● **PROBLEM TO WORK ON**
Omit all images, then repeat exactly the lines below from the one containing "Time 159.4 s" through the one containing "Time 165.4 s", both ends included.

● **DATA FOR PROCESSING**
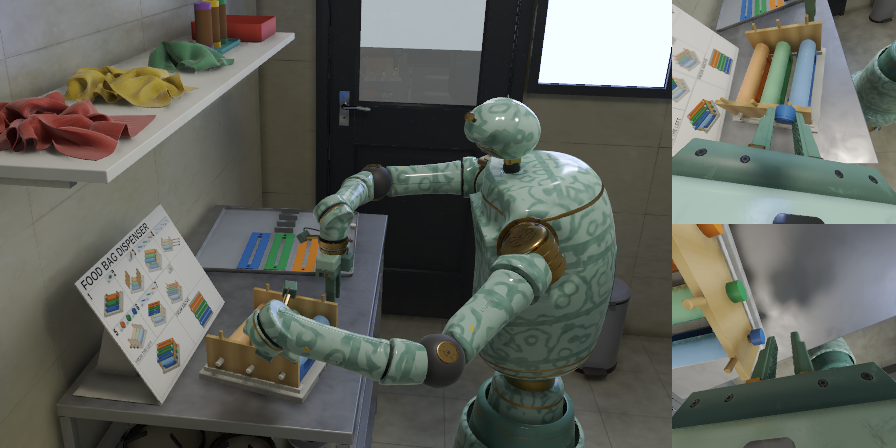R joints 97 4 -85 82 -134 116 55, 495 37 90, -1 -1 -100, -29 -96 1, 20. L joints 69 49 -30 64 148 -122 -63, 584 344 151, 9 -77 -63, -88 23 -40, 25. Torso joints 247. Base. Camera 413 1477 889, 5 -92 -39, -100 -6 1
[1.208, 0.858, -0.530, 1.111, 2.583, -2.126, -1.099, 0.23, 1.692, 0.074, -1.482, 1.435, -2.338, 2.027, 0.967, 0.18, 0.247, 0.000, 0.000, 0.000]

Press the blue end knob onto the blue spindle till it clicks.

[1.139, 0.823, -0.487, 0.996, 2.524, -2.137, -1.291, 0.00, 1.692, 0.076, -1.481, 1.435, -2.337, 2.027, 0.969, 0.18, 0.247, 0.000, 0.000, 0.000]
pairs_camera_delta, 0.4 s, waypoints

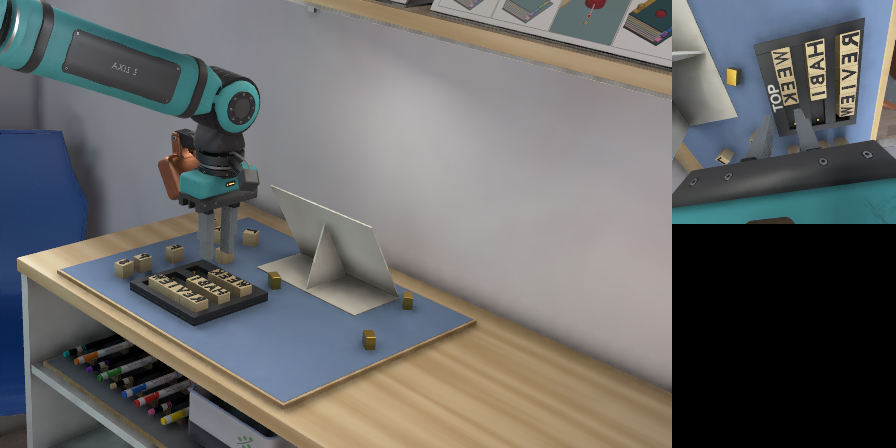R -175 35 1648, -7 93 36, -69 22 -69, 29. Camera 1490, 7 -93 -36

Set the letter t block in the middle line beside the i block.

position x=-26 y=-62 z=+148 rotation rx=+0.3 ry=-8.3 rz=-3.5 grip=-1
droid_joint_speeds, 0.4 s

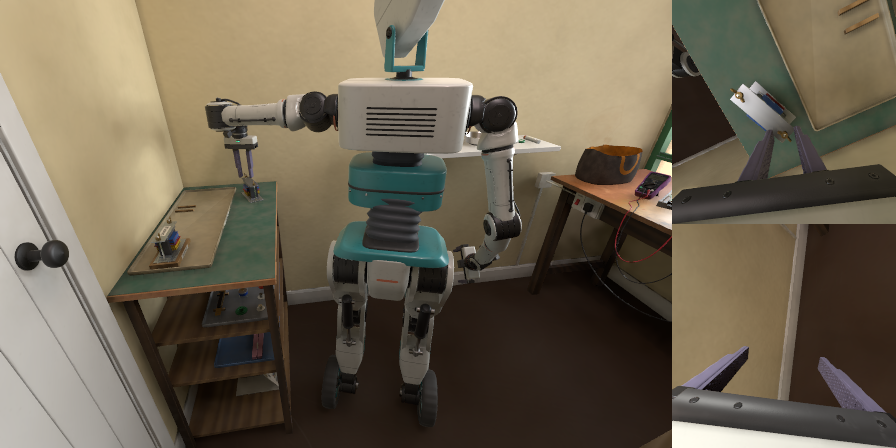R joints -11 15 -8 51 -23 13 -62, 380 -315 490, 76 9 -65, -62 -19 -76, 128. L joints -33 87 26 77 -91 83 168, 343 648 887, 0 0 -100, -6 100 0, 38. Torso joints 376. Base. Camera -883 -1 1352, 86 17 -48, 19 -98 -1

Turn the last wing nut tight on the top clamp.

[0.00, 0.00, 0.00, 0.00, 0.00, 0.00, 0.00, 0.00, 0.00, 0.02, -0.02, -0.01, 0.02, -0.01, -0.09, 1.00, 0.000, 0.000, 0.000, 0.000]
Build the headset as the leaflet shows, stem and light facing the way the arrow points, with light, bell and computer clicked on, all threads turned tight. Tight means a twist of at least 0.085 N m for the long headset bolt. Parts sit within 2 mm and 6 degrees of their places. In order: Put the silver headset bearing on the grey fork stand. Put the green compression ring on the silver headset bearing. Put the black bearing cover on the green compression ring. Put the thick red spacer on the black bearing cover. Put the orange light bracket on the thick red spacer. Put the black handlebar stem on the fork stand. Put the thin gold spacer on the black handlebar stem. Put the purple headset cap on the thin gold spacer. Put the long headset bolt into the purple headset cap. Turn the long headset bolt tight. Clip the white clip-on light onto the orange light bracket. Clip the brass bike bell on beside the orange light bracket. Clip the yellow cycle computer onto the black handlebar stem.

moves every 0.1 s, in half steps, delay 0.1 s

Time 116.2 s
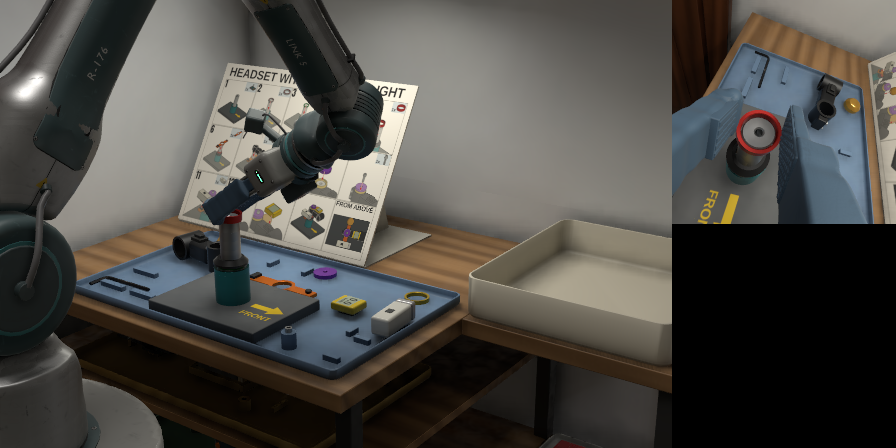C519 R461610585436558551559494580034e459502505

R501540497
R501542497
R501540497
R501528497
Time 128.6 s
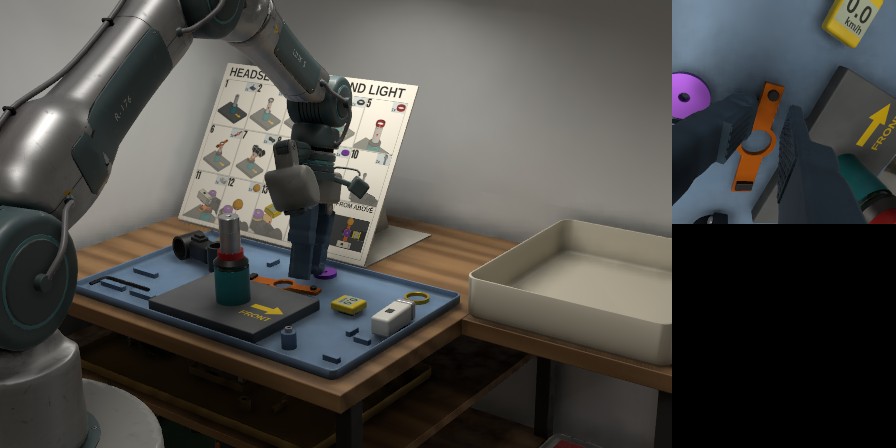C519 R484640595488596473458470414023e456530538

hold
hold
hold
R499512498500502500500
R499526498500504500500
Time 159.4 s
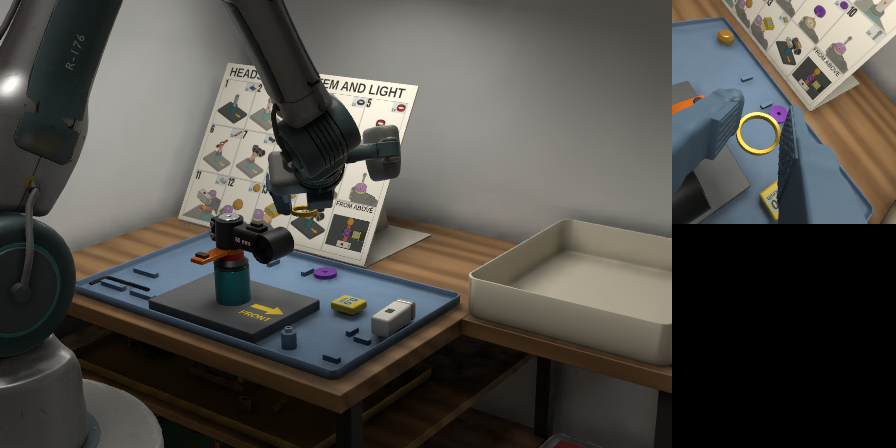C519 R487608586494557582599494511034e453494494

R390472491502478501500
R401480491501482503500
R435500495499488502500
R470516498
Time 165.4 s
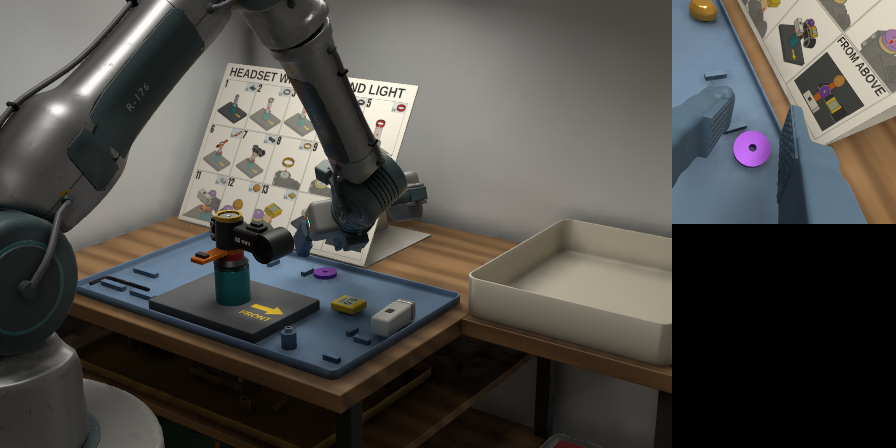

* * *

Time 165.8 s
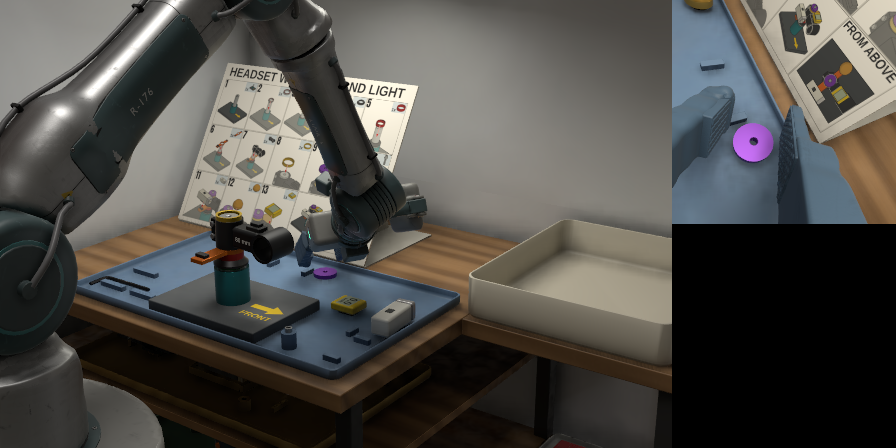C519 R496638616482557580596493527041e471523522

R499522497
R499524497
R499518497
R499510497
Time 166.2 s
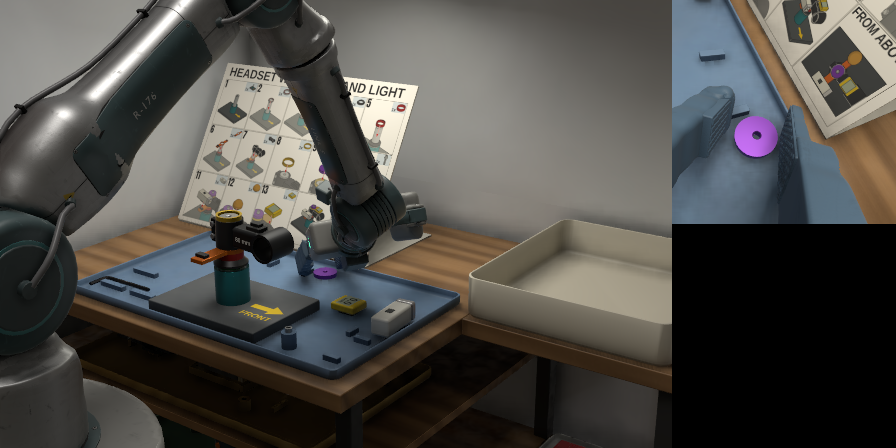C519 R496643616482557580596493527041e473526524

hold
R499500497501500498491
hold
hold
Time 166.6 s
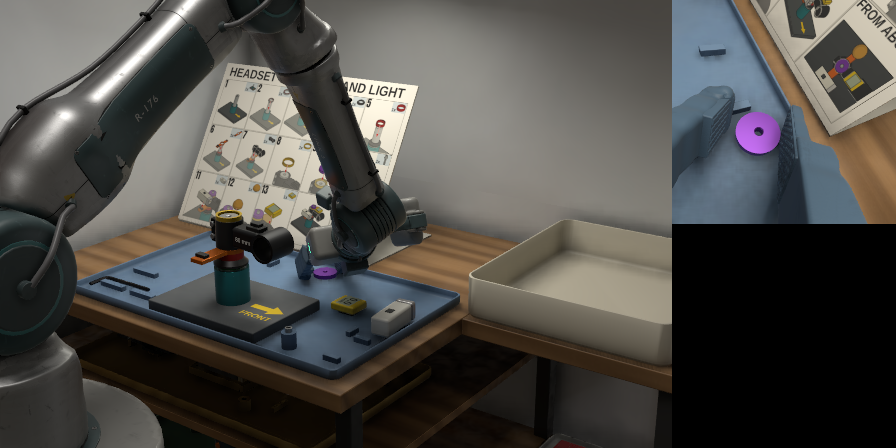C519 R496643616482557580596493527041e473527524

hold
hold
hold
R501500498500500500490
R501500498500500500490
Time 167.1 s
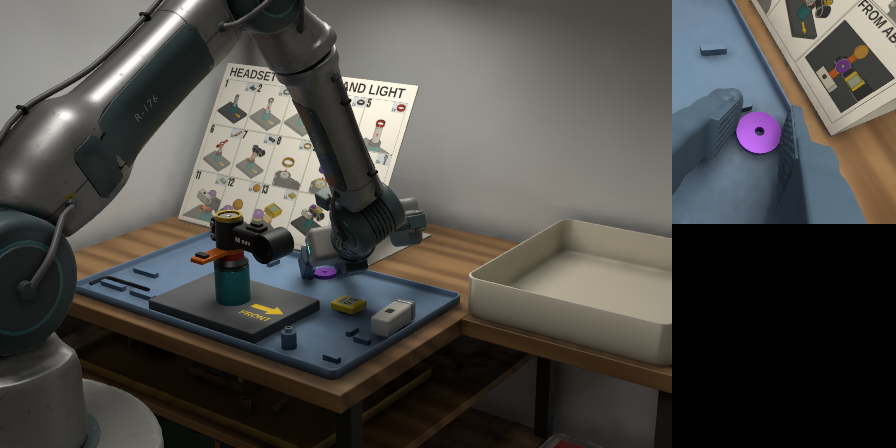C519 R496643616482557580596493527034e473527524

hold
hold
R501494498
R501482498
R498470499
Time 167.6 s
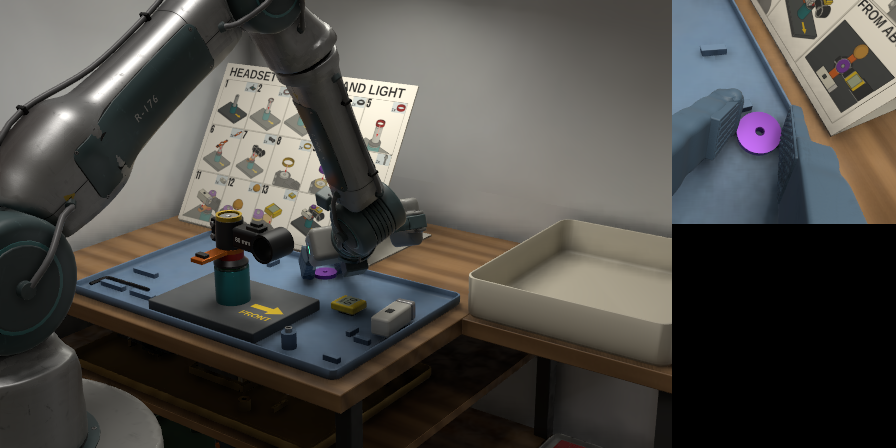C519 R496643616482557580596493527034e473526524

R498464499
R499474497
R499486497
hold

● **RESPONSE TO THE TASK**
Time 159.4 s
C519 R487608586494557582599494511034e453494494

R390472491502478501500
R401480491501482503500
R435500495499488502500
R470516498
Time 165.4 s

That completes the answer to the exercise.